- Nationality: British
- Born: 11 May 1944
- Died: 9 March 2023 (aged 78)

Motocross career
- Years active: 1964 - 1978
- Teams: James, Matchless, BSA
- Wins: 1
- First GP win: 1969 500cc Luxembourg Grand Prix

= Dave Nicoll =

English motorcycle racer (1944–2023)

Dave Nicoll (11 May 1944 – 9 March 2023) was an English professional Grand Prix motocross racer and at the time of his death in March 2023 the incumbent FIM's world championship Clerk of the Course. He competed in the Motocross World Championships from 1964 to 1978.

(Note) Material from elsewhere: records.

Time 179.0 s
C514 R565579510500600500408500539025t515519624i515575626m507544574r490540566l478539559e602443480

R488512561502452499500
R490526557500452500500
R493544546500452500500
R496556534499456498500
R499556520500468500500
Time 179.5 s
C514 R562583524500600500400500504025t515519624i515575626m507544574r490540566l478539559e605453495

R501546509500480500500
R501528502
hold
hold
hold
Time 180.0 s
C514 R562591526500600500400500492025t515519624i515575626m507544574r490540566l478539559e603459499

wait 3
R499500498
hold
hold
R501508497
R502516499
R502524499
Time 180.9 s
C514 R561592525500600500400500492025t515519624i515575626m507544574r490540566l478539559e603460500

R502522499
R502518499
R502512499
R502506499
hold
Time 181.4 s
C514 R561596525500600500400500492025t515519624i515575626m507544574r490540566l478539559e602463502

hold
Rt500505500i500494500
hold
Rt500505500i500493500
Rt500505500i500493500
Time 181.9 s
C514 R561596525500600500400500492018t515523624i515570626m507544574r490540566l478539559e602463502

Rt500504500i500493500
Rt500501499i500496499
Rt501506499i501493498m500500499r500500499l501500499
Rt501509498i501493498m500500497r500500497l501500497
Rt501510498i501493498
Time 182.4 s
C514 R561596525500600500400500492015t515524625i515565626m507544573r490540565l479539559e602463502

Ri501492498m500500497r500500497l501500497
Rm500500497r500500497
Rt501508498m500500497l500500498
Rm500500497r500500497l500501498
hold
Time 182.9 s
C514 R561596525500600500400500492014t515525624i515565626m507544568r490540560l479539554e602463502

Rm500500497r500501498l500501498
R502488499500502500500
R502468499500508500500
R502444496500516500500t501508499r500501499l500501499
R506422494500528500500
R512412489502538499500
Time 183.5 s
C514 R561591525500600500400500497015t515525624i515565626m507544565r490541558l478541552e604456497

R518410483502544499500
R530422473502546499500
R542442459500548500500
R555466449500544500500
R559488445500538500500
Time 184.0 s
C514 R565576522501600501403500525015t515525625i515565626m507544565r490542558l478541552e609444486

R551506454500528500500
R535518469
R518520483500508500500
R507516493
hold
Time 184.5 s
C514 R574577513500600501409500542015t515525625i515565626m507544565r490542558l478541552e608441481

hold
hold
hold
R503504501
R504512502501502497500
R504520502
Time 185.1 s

Nicoll began motorcycle racing at the age of 16 and received his first sponsorship from a Greeves distributor. At the age of 17, he received factory sponsorship from the James motorcycle company. In 1964, he began competing in the 500cc motocross world championships for the Matchless factory racing team. After three seasons with the Matchless team, he moved to the BSA factory team. His only Grand Prix victory came at the 1969 500cc Luxembourg Grand Prix. In 1970, Nicoll defeated world champions Joel Robert and Jeff Smith to win the 1970 Trans-AMA motocross series, established by the American Motorcyclist Association as a pilot event to help establish motocross in the United States.

After retiring from competition in 1978, Nicoll worked as the manager of the British Motocross des Nations team. When his son, Kurt Nicoll began competing in the motocross world championships, Nicoll became his team manager. His son finished as the runner-up in the 500cc world championships four times. After his son retired from competition in 1997, Nicoll was hired by the FIM to become the Clerk of the Course for the motocross world championships.

Nicoll died on 9 March 2023, at the age of 78.